We’ve come along way in improving awareness about food allergies, celiac disease and food sensitivities. People are much more aware of this issue than they were just a few years ago, but that doesn’t mean that the journey is over. Vigilance is incredibly important as a consumer no matter whether purchasing products or a dinner out on the town.
“In the foodservice environment, there is still a great deal of education needed. We’ve come a long way in promoting availability and affordability of tested and verified gluten-free foods in grocery stores. Now, we need to extend that safety and accountability to restaurants and other foodservice establishments,” adds Beckee who suggests restaurants consider the NFCA’s GREAT Kitchens gluten-free training program to iron out the kinks.
In addition to the NFCA’s GREAT Kitchen program, there are multiple certifying bodies who can help companies put good manufacturing practice in place and insure safe products through appropriate testing.
But I implore you to be wary of anyone using the term “Celiac Safe” because it’s a catch phrase still in it’s infancy. When you see or hear it used, ask that person or company to clarify exactly what they mean rather than assuming you’re both on the same page. Otherwise, you could open yourself up to getting glutened by products or meals that sounded great on paper, but ended up a nightmare after the fact.
Thanks for sharing. I must admit that is why I prepare my own food, and eat nowhere else.

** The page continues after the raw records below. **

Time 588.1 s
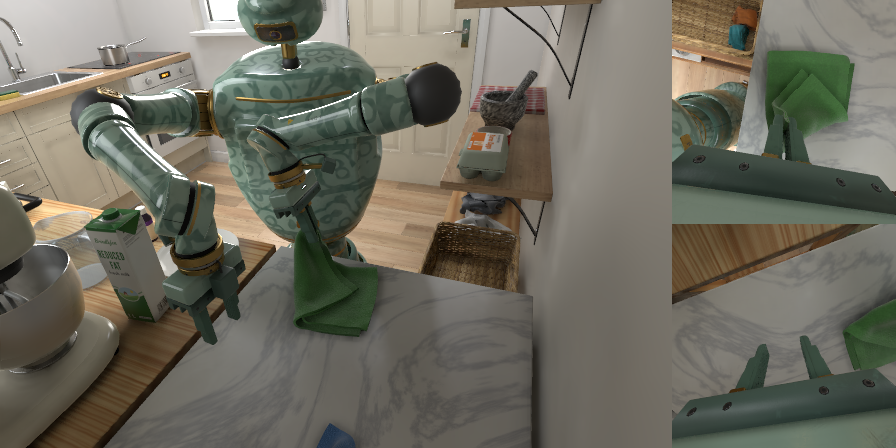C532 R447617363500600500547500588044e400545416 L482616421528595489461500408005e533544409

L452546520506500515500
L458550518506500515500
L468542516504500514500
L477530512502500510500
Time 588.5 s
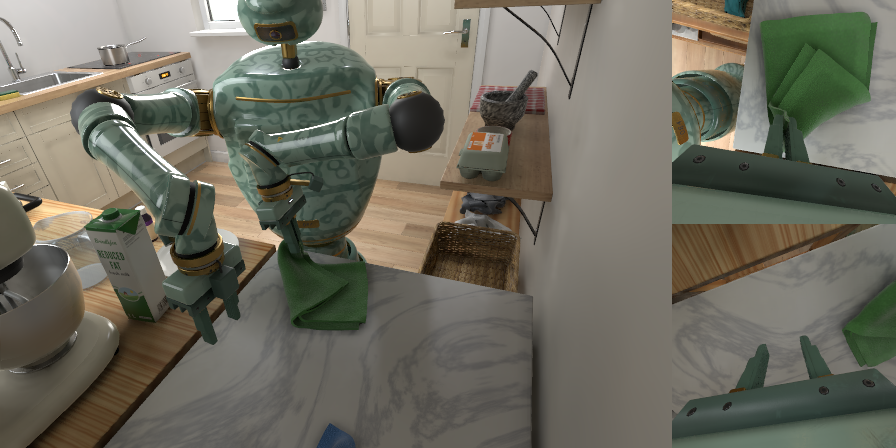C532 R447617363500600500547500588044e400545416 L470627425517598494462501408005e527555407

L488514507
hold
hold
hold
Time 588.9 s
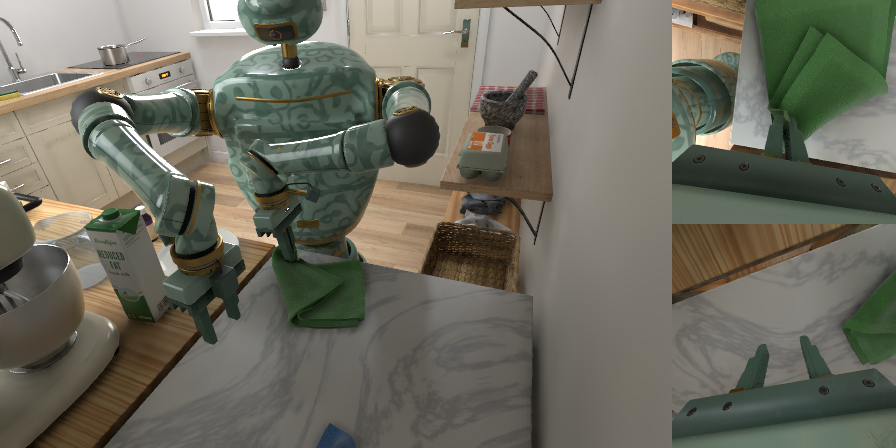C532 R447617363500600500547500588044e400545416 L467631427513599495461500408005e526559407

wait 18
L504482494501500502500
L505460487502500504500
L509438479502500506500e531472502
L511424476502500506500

There is simply no accountability held on those that use these words loosely/carelessly, and until that happens, I simply do not believe them; even the FDA.
I totally understand, Julia. This is a reality that some have had to face. I do think some cities are more GF or even celiac friendly in that you may find a 100% dedicated restaurant, but not everywhere. And this term, the more I dug created bigger and bigger problems.
Thanks for writing about our app, Alex’s Gluten Free Spots in this post. You wrote in various places that determining whether anything was Celiac Safe was next to impossible, and that those with Celiac Disease certainly cannot trust businesses whose messages are not regulated. Indeed, that is why we created the app.
It’s user generated content, not business generated. We don’t have ads.
So if a person with Celiac Disease says they had a good experience at a restaurant, I’d want to know about it. If I go there and my experience isn’t the same, I will certainly add my voice (in the form of ratings and comments) to that restaurant’s listing in the app just so others will know.
Without this communication between people with Celiac, we’re always at the mercy of the information put out there by businesses. Heck, that’s why your site is so great.
Please see our app as a good tool for GF and CD people to share their knowledge of those restaurants that serve them well.
Oh, and by the way: you are correct that we originally called the button “Celiac Safe” and changed it to “Celiac Friendly.” The reason for the change is exactly what you described — we did not want people to presume that if someone said a restaurant was “Celiac Safe,” it was indeed “safe.” That’s never the case. “Celiac Friendly” allows us and our users to differentiate a restaurant that treats those with Celiac Disease with respect and concern for their diet from those restaurants that really have no concern. Again, there’s no guarantee. But at least the experience of others with CD could be beneficial if you or your readers are searching for a Celiac Friendly restaurant.
Interesting. I actually have not heard the term “Celiac Safe” before. But it is certainly a dangerous term to be throwing around! Obviously its not regulated, and no one knows for sure at what level gluten IS actually safe (and its not simply “<20ppm"). Thanks for posting this article. I'll be looking for the term now.